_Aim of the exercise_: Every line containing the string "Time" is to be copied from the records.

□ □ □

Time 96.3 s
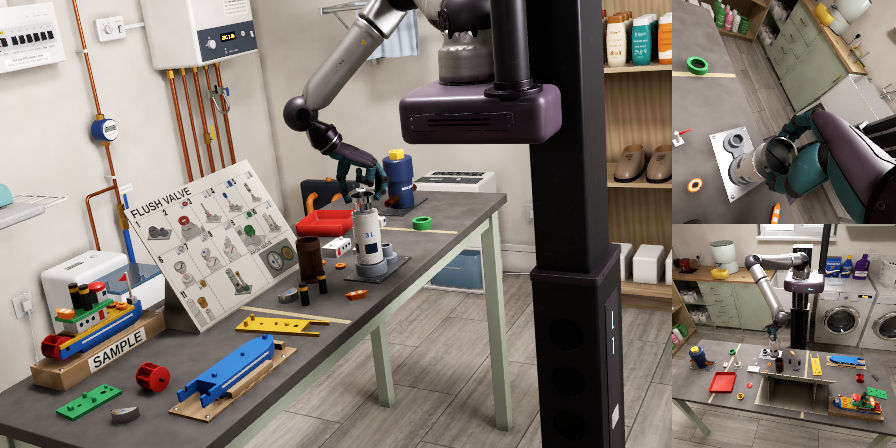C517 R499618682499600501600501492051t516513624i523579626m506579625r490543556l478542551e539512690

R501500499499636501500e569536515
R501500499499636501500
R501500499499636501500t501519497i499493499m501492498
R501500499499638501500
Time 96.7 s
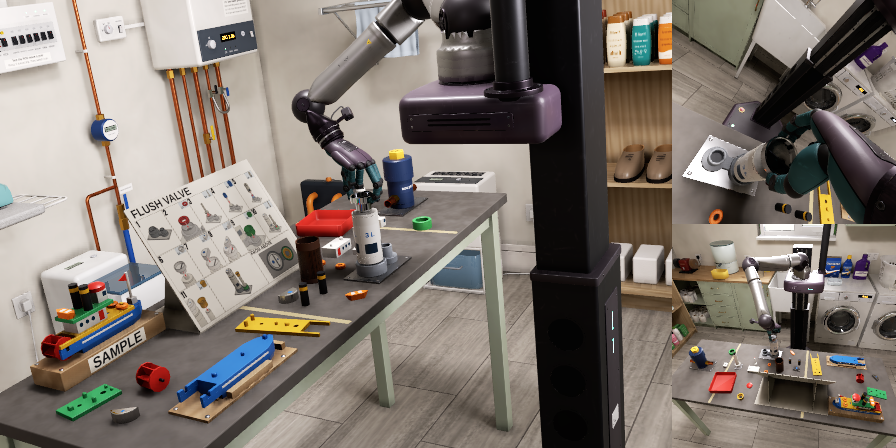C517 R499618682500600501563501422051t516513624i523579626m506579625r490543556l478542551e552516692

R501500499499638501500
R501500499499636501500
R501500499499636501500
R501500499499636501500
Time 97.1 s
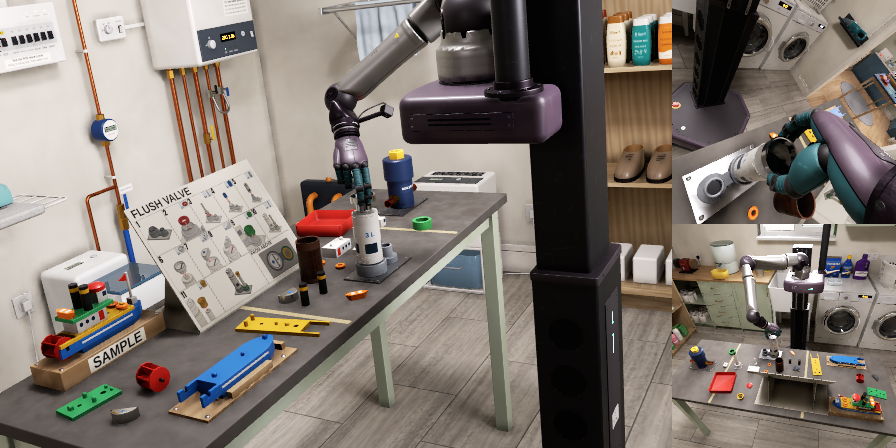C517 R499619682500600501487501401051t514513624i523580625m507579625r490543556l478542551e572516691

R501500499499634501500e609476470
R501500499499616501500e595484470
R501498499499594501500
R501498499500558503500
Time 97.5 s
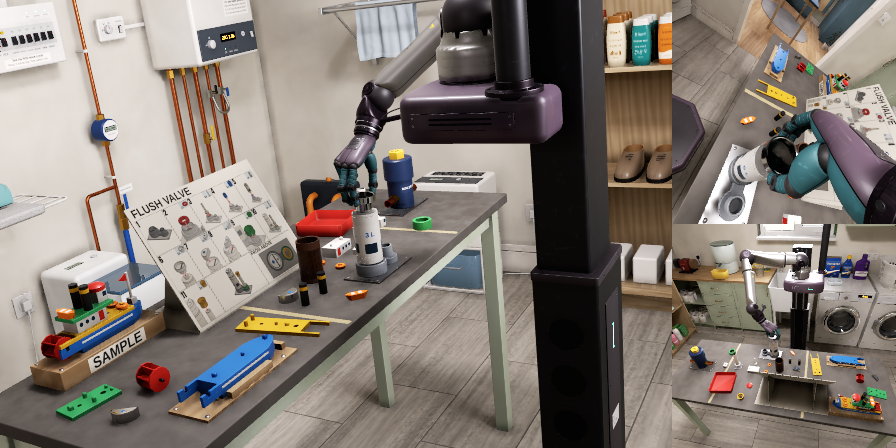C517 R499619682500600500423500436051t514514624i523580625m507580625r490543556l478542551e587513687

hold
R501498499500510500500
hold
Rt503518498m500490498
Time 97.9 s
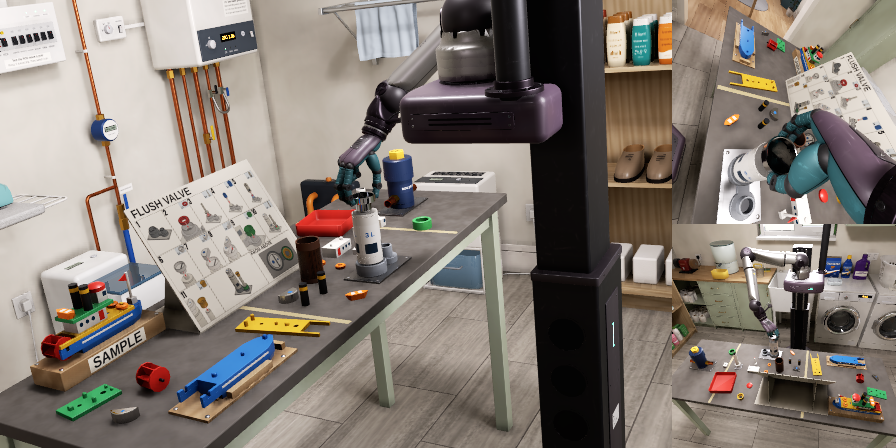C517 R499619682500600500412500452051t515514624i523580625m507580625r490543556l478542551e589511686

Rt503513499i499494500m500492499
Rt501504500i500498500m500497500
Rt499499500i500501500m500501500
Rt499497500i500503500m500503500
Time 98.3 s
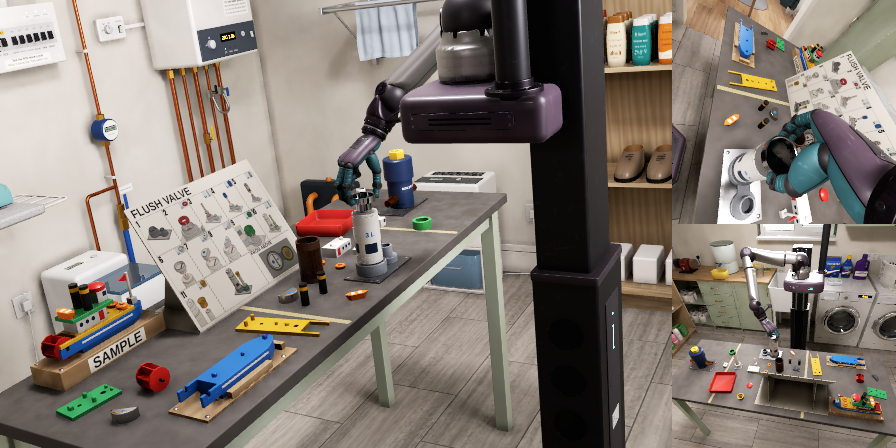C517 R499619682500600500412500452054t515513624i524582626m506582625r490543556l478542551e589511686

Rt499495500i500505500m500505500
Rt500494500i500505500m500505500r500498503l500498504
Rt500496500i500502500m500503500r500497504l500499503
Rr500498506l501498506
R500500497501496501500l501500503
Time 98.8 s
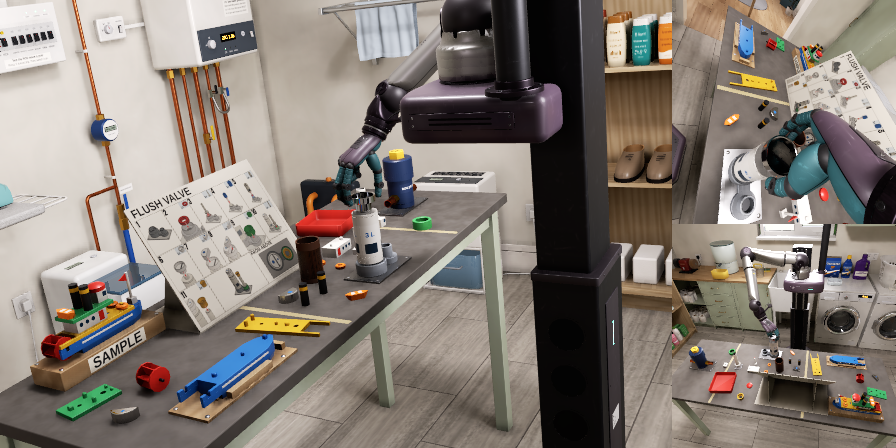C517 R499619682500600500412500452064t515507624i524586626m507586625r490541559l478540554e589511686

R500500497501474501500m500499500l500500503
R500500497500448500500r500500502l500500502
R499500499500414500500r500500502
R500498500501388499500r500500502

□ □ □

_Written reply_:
Time 96.3 s
Time 96.7 s
Time 97.1 s
Time 97.5 s
Time 97.9 s
Time 98.3 s
Time 98.8 s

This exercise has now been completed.